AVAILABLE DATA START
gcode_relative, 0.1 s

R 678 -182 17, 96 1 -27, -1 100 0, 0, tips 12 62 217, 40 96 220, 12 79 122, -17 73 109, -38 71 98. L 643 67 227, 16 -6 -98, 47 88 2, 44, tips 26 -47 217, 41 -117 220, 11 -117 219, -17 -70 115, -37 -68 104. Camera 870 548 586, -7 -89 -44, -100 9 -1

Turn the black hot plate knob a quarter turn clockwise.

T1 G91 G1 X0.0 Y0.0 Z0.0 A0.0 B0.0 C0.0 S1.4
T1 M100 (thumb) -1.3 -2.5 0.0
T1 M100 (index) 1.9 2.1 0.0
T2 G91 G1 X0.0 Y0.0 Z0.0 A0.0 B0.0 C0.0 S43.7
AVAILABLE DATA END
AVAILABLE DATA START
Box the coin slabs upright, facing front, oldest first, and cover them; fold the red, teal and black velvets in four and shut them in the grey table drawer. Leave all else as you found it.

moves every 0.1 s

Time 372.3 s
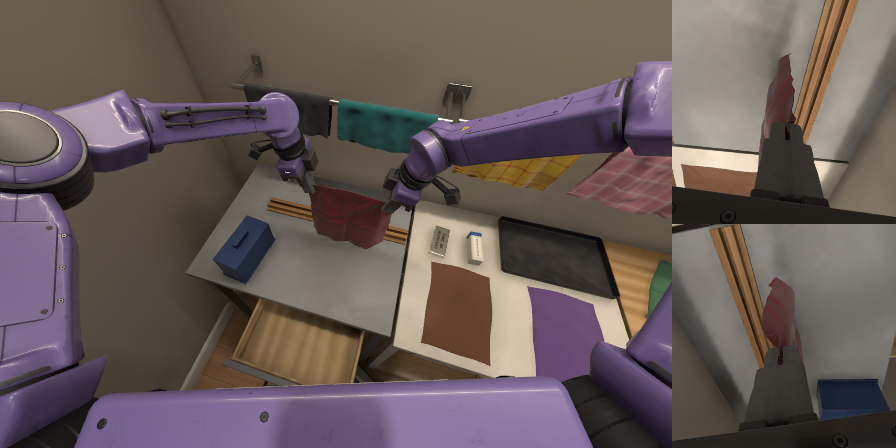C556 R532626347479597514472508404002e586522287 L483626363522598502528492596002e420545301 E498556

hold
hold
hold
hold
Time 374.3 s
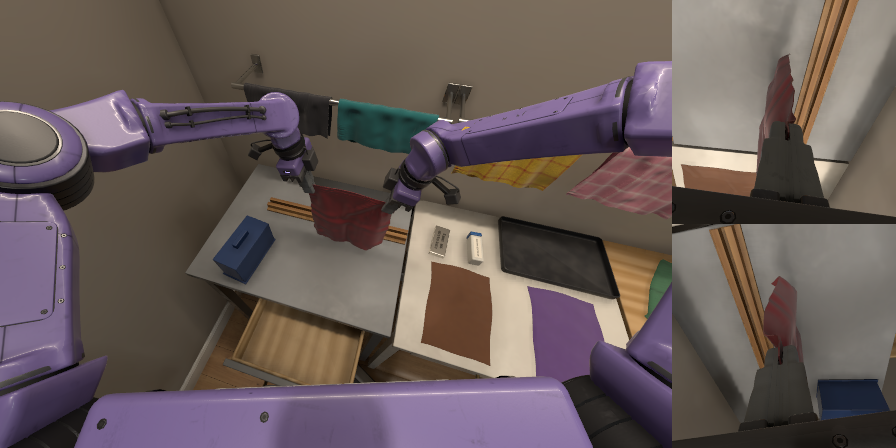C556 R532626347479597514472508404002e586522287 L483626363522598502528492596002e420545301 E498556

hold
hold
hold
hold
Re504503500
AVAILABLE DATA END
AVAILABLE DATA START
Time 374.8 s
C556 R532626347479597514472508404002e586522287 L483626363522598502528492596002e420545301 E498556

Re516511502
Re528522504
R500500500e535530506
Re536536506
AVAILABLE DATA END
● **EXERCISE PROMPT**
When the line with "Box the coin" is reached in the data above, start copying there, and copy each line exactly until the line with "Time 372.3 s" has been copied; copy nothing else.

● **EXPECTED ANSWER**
Box the coin slabs upright, facing front, oldest first, and cover them; fold the red, teal and black velvets in four and shut them in the grey table drawer. Leave all else as you found it.

moves every 0.1 s

Time 372.3 s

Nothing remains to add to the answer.